The Potawatomi belong to the Algonquin linguistic family and according to tradition they were closely associated with the Chippewa and Ottawa with whom they reached the region about the upper end of Lake Huron. They were reported by the Jesuits as still living together as late as 1841.
In 1670 a portion of them were living on the islands at the mouth of Green Bay in the vicinity of the Jesuit mission of St. Francis Xavier. They were moving southward and by the close of the 17th century had established themselves on the Milwaukee River at Chicago and on the St. Joseph River mostly in territory previously held by the Miami.
By the beginning of the 19th century they occupied country around the head of Lake Michigan from the Milwaukee River in Wisconsin to the Grand River in Michigan and extending southwest over a large part of northern Illinois, east across Michigan to Lake Eric and south into Indiana. Within this territory they had about 50 villages.
As white settlement rapidly pressed upon them, the Potawatomi sold their land piecemeal and removed west beyond the Mississippi.

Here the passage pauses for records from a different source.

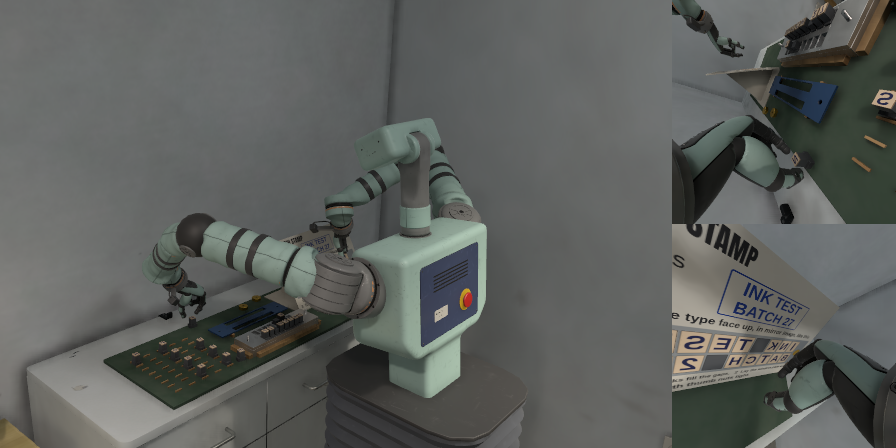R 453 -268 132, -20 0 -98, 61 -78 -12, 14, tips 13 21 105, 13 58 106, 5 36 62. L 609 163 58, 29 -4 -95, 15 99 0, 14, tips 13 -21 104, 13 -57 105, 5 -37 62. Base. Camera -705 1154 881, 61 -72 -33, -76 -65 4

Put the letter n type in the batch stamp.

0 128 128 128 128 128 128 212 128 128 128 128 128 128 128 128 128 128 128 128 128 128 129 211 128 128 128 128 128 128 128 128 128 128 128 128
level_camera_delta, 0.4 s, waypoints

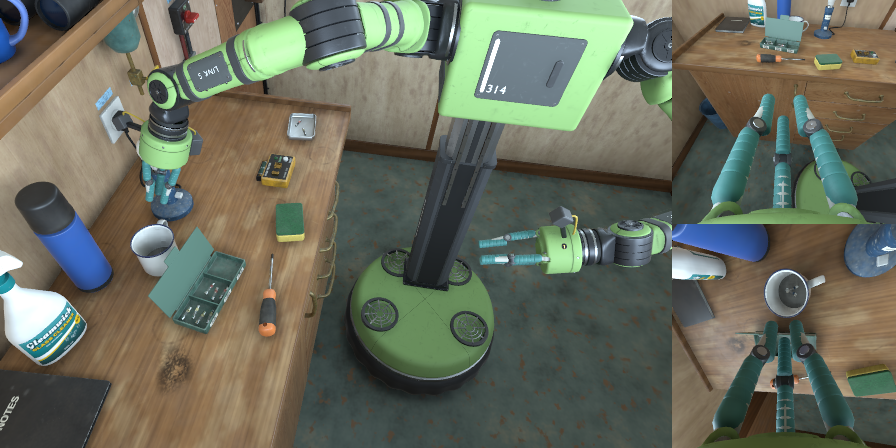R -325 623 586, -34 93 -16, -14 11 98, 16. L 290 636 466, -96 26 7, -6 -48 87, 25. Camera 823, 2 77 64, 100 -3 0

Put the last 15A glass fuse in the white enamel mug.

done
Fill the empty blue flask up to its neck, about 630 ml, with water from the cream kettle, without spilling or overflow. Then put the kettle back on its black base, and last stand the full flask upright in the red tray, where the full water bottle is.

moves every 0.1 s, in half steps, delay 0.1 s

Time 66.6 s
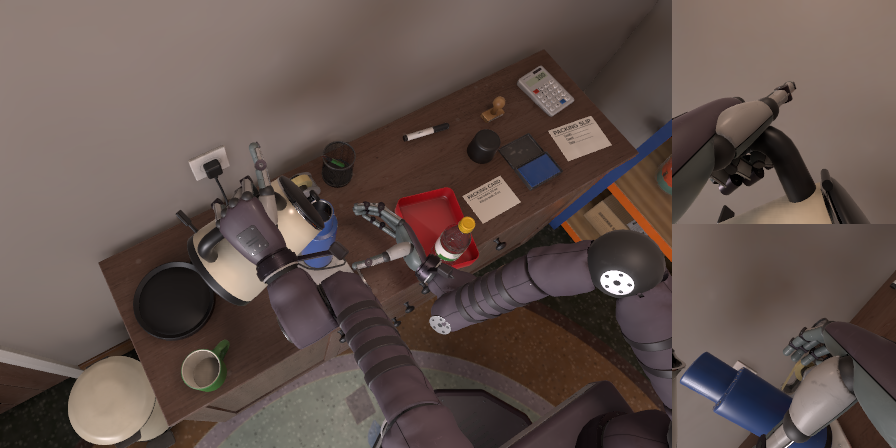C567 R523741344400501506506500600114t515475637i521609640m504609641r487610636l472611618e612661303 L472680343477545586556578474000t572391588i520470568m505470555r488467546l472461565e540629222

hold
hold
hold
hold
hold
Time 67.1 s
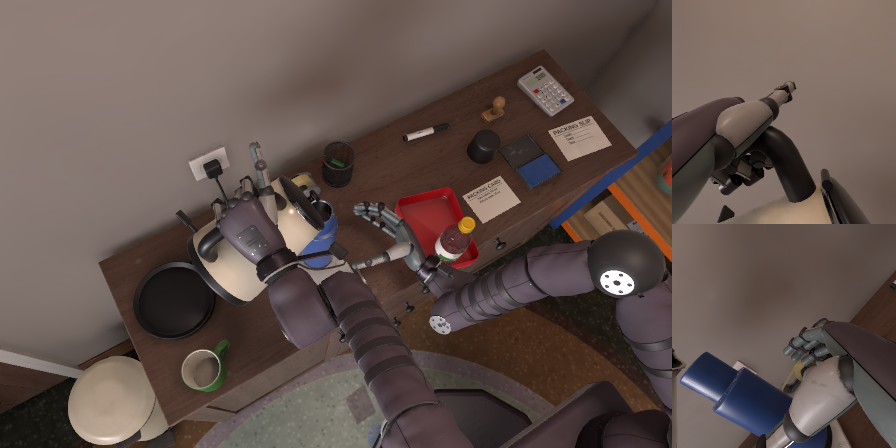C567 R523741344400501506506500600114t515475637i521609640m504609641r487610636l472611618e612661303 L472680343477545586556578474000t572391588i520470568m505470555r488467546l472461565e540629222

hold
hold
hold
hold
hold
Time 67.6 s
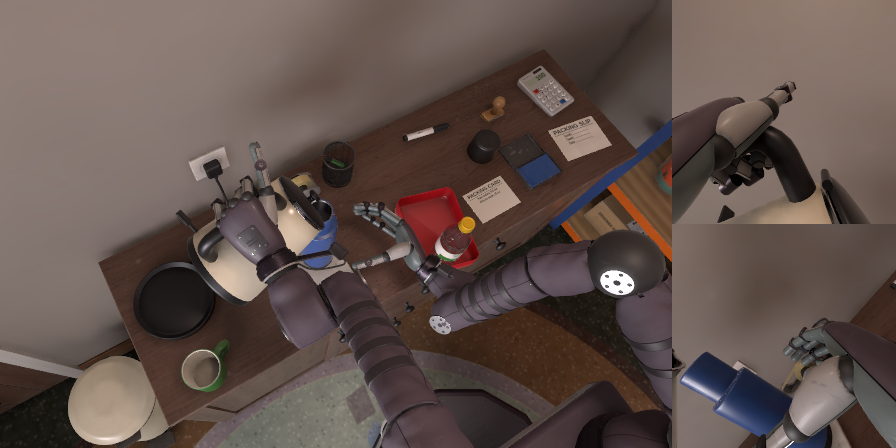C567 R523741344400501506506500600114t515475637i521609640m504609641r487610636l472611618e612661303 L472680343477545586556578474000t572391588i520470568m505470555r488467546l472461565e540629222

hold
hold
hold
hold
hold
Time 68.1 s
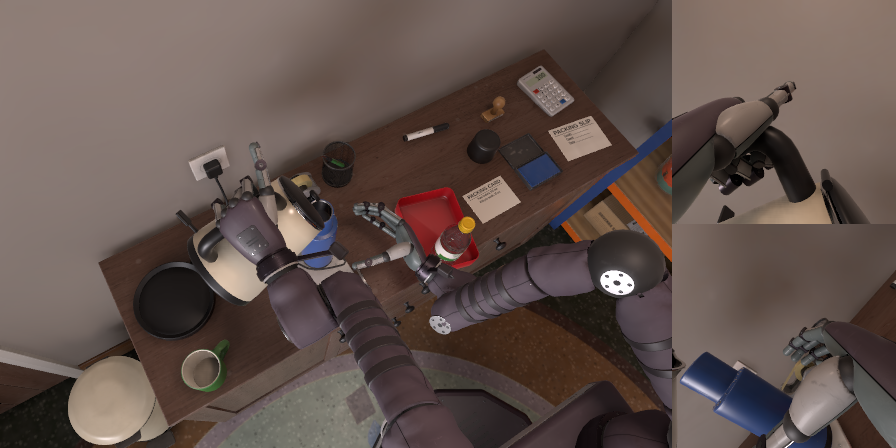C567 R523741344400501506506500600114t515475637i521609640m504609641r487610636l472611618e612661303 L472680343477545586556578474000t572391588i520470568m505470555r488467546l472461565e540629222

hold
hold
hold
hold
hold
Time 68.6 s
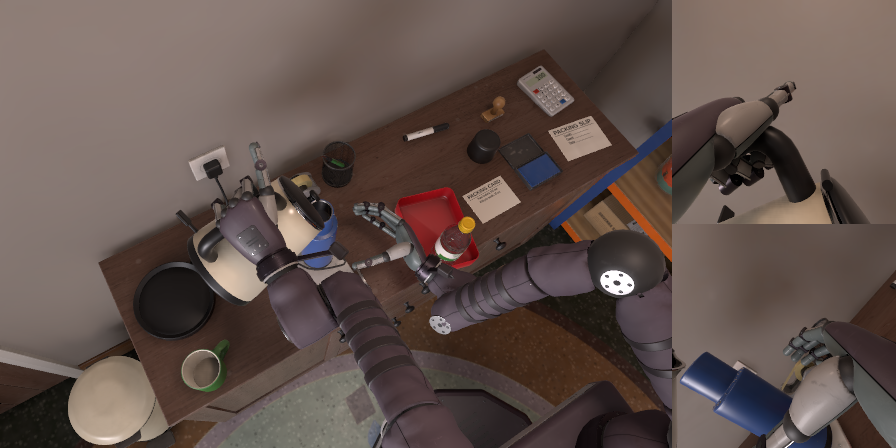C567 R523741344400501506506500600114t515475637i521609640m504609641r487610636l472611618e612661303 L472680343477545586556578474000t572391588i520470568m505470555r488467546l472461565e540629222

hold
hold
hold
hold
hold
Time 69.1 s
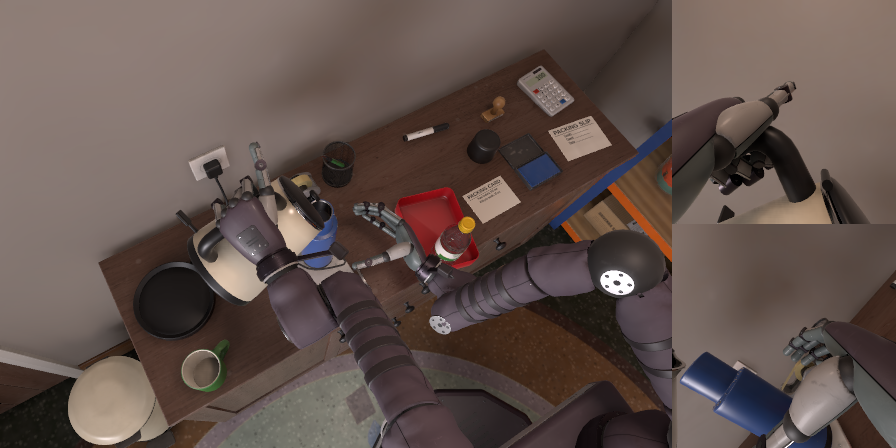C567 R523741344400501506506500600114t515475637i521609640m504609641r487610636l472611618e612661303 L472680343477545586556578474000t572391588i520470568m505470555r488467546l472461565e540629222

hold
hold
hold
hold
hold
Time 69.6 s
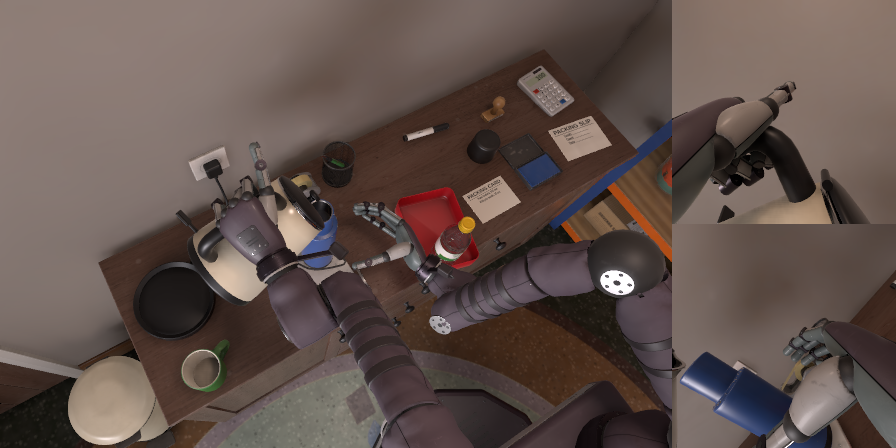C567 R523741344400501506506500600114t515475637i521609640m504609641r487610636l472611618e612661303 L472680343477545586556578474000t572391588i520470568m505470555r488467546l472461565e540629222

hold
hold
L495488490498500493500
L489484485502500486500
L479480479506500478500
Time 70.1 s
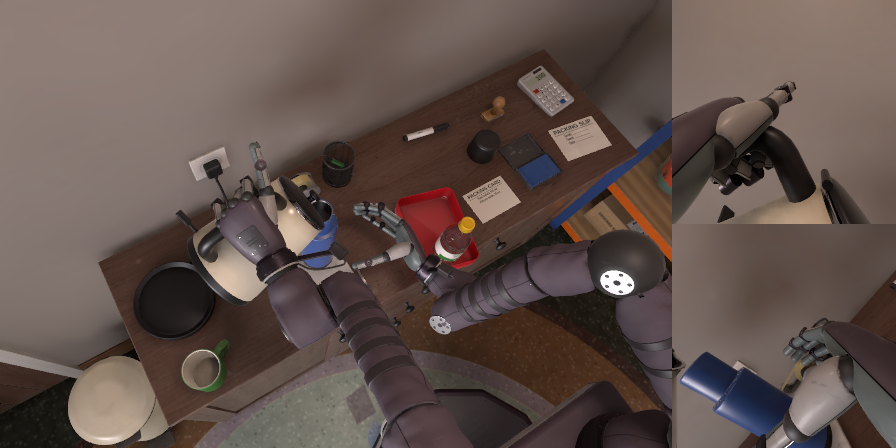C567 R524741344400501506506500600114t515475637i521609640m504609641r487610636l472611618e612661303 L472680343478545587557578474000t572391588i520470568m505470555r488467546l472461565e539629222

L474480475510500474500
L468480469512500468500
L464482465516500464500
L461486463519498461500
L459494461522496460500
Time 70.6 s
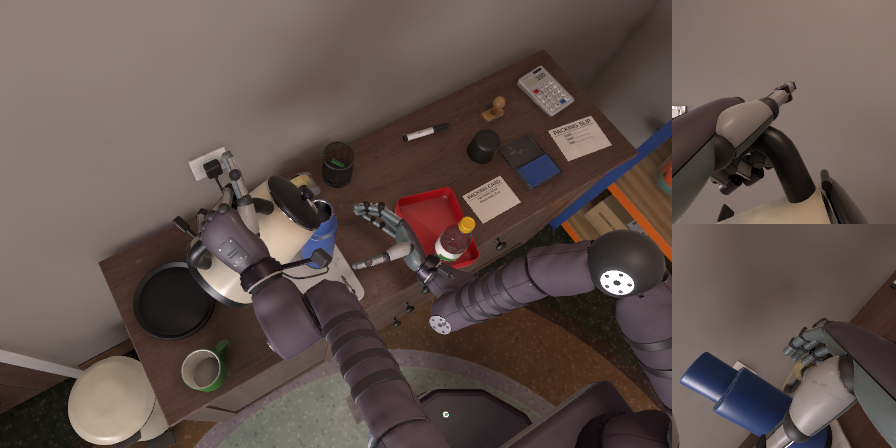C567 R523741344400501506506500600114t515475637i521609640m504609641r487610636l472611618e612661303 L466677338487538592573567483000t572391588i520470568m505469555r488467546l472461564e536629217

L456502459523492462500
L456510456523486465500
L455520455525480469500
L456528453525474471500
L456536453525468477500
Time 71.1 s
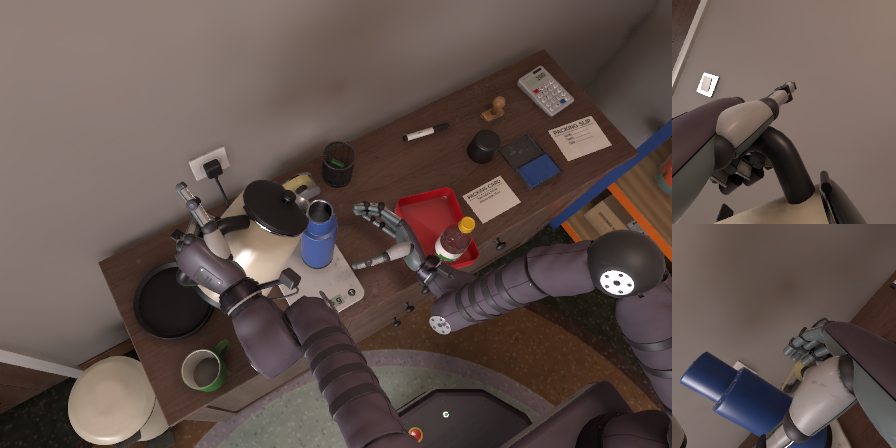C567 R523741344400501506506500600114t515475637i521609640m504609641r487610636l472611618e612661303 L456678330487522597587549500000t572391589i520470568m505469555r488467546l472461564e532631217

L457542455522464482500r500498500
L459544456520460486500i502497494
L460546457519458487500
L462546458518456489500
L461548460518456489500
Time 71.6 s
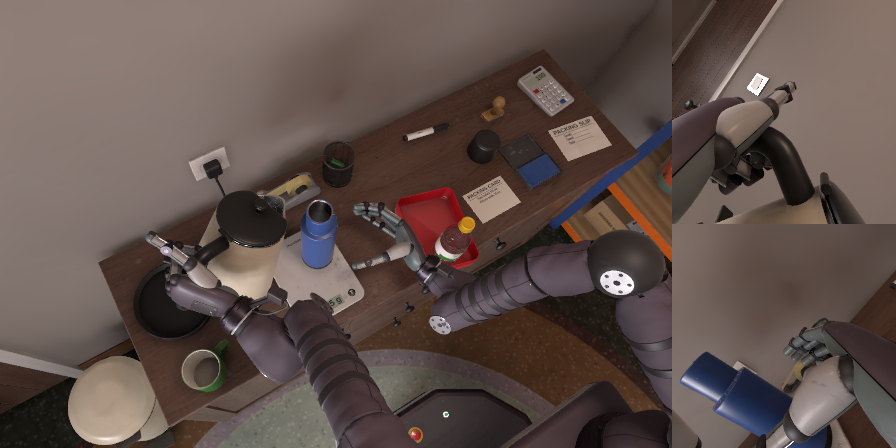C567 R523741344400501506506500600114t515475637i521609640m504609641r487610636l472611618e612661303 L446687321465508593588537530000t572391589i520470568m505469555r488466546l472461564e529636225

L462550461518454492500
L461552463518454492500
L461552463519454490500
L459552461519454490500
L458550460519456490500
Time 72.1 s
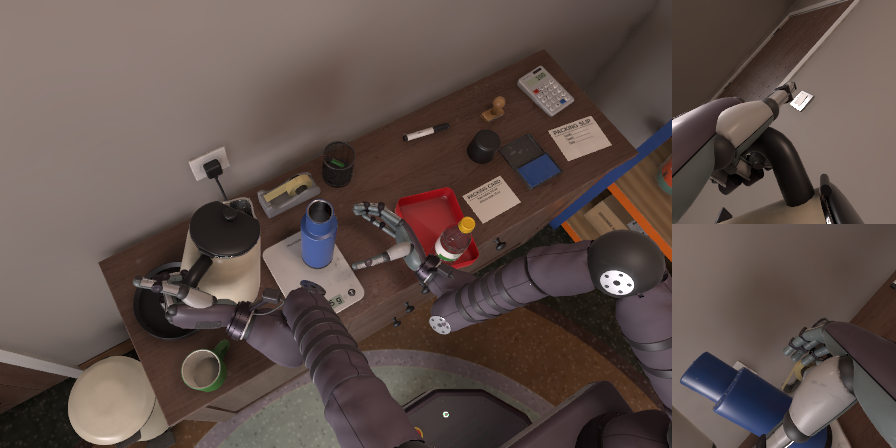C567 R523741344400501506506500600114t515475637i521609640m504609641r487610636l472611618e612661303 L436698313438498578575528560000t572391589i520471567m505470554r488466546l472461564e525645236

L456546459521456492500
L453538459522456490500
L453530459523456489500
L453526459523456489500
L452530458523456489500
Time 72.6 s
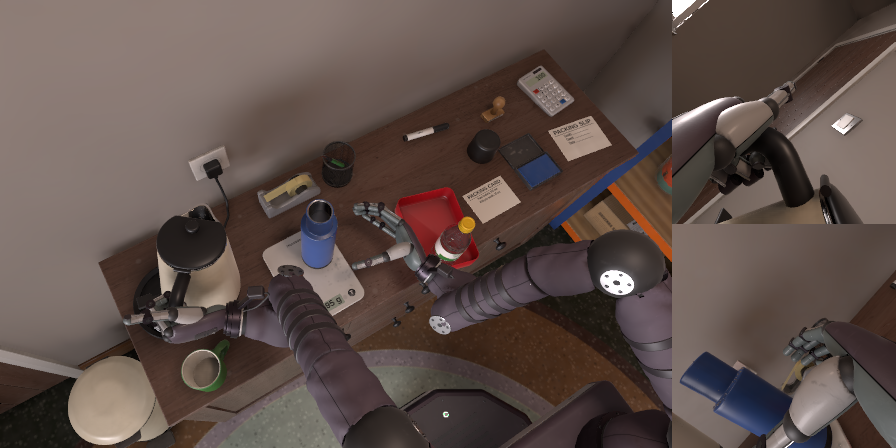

A part of the Potawatomi tribe remained in Indiana until forced out by the military. Some escaped into Canada and are now settled on Walpole Island in Lake St. Clair.
Those Potawatomi who went west were settled partly in West Iowa and partly in Kansas. In 1846 they were all united on a reservation in Kansas.
In 1861 a large part of the Potawatomi Tribe took land in severalty and became known as the Citizen Potawatomi. The others known as the Prairie Band remained in Kansas except for a few in Wisconsin and the small Huron band in Michigan.